Another prominent member of the Sarajevo Jewish community, who spoke under condition of anonymity, warns that the Muslims in Bosnia went through a process of radicalization that is reflected in their position on the war in Gaza.
“One shouldn’t be afraid of what will happen in Bosnia. One should be afraid of what is already in Bosnia,” he told the Post.
“During the Bosnian civil war, we witnessed how the Muslim mujahideen operated in ways that were repeated on October 7 in Israel – beheading and burning mainly Serbs and Croats.
“What happened in Srebrenica also reminds me of October 7. Muslim fighters left this town, attacked Serbs, raped women, killed, burned and beheaded people. Then, when the Serbs reacted and took revenge, this became a genocide, even though the Serbs had no genocidal intentions.
“The fighting methods of the Bosniak mujahideen were very similar to those of the Muslims in Gaza: In Sarajevo, too, they were shooting from kindergartens, schools, and hospitals. Once the other side reacted, the Muslims showed the bodies of kids and women who were killed.
“The whole idea of a Bosnian Muslim nation resembles the creation of the Palestinian nation. Before 1991, the Bosniaks were just Muslims with no national identity, unlike Serbs and Croats. All of a sudden, Bosnia belonged to the Muslims, and all the others were supposed to go away. In the ’90s, many Muslims felt part of the West. Now, 95% of them feel complete solidarity with the Muslim world. It’s an emotional solidarity. If there is somewhere in the world a conflict in which Muslims are involved, the Bosniaks side with those Muslims. It doesn’t matter if it’s Azerbaijan or Palestine.

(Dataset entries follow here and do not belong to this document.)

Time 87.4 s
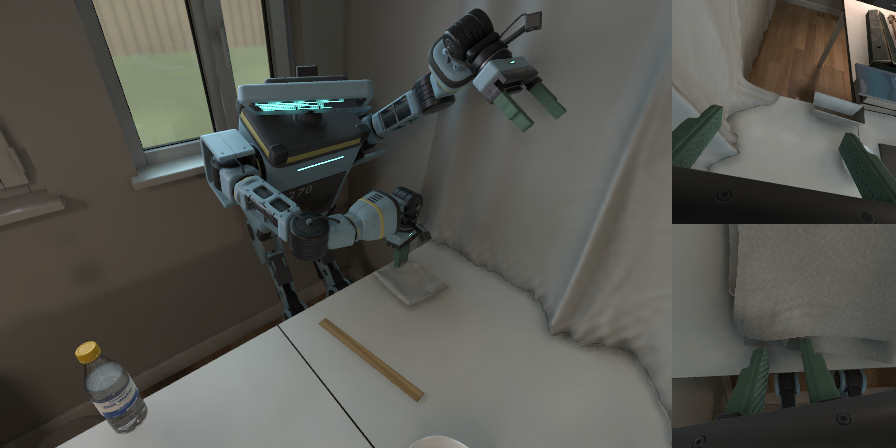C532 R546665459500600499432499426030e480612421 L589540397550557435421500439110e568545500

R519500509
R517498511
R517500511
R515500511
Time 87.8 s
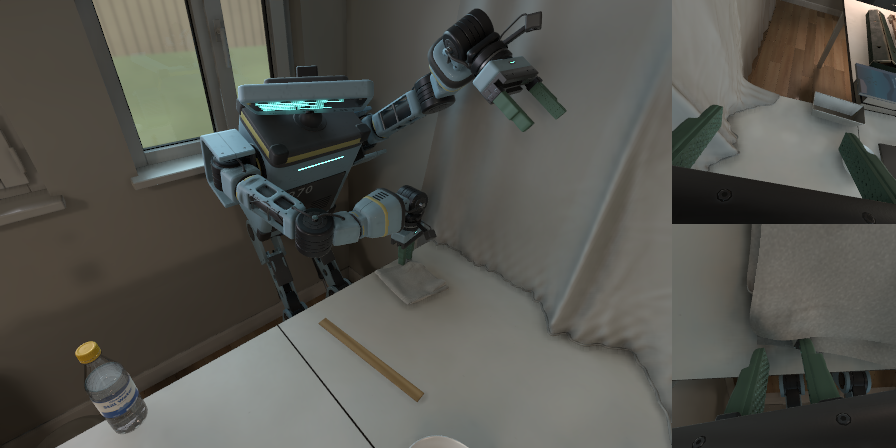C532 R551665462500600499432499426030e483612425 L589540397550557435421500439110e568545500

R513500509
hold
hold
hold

“I was born and grew up in Sarajevo with Muslims and Croats,” stated the community member. “After October 7, only one Muslim friend publicly expressed solidarity with me. Some others sent private messages. They ask about me, not about Israel. Most of my other friends publish every morning on social media photos of Palestinian children from Gaza.
“It doesn’t mean that they all became religious or will take rifles and attack the small Jewish community here. They are too spoiled to do that. But among them live also dangerous radical elements.
“The Muslims are very critical of the West and its support of Israel, which they compare to the way they were betrayed by Western powers during the civil war. There is a general demonization of Israel. The word ‘Zionist’ became a curse.
“The leadership we have today is only siding with the Muslims and is neglecting the other major groups in Bosnia, the Serbs and the Croats. Such one-sided loyalty makes the other groups in BiH angry.
“Andrle stated that denying the genocide in Srebrenica opens the door to denying the Holocaust,” said the prominent member of the Sarajevo community. “He seems to be using the Jewish community for his political ambitions. Can such a person speak in the community’s name or be considered leading it? Should he be the one causing conflict between the community and the other groups in BiH?
“In the Muslim cantons of Bosnia, antisemitism has reached levels that we haven’t seen up until now. That is not the situation in the Serbian or Croat areas of the federation.
The Jewish community gathered hundreds of antisemitic declarations from dozens of imams after October 7, but instead of presenting the report to the Americans and Europeans, they went with it to the grand mufti, who came up with a void declaration, and that was it.
“The leadership of the community pretends that all is well here, while Bosniaks – even secular and educated people – consider Hamas to be freedom fighters and say that Israel should disappear.”